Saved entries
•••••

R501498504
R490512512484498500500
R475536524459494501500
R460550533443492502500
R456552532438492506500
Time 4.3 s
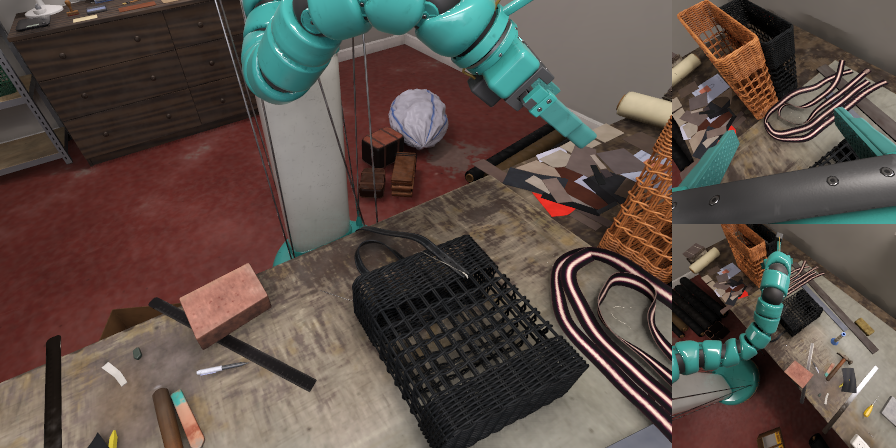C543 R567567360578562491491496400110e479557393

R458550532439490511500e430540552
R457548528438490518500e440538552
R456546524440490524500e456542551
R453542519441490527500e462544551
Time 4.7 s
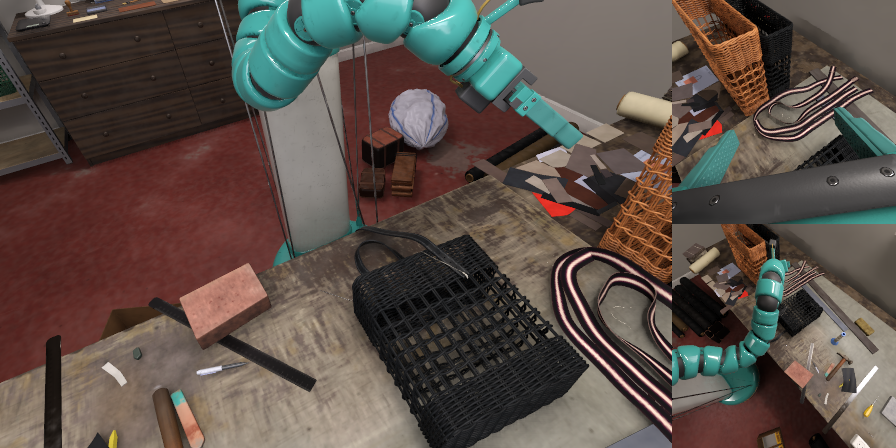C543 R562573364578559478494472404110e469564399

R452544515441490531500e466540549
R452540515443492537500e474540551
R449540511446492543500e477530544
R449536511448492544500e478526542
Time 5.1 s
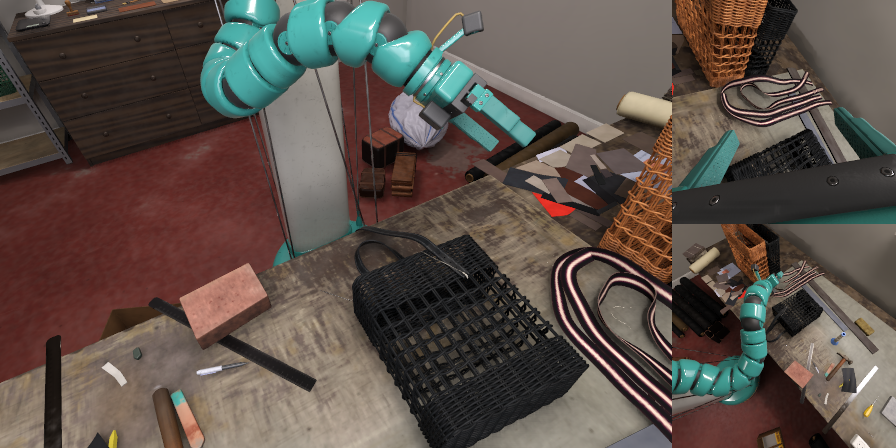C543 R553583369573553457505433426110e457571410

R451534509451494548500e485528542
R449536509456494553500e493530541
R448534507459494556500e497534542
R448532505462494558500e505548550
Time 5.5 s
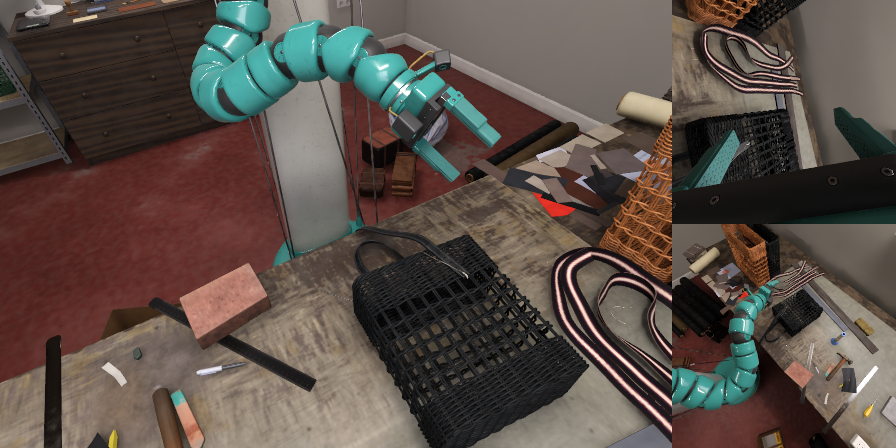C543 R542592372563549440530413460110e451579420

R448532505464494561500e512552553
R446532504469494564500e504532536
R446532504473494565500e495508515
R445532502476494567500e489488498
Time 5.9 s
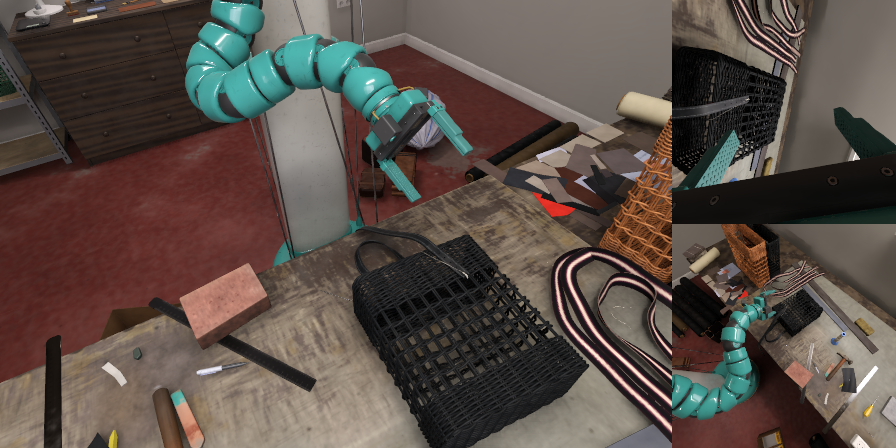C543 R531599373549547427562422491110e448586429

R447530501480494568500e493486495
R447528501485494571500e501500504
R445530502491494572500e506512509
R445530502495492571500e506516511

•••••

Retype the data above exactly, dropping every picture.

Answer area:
R501498504
R490512512484498500500
R475536524459494501500
R460550533443492502500
R456552532438492506500
Time 4.3 s
C543 R567567360578562491491496400110e479557393

R458550532439490511500e430540552
R457548528438490518500e440538552
R456546524440490524500e456542551
R453542519441490527500e462544551
Time 4.7 s
C543 R562573364578559478494472404110e469564399

R452544515441490531500e466540549
R452540515443492537500e474540551
R449540511446492543500e477530544
R449536511448492544500e478526542
Time 5.1 s
C543 R553583369573553457505433426110e457571410

R451534509451494548500e485528542
R449536509456494553500e493530541
R448534507459494556500e497534542
R448532505462494558500e505548550
Time 5.5 s
C543 R542592372563549440530413460110e451579420

R448532505464494561500e512552553
R446532504469494564500e504532536
R446532504473494565500e495508515
R445532502476494567500e489488498
Time 5.9 s
C543 R531599373549547427562422491110e448586429

R447530501480494568500e493486495
R447528501485494571500e501500504
R445530502491494572500e506512509
R445530502495492571500e506516511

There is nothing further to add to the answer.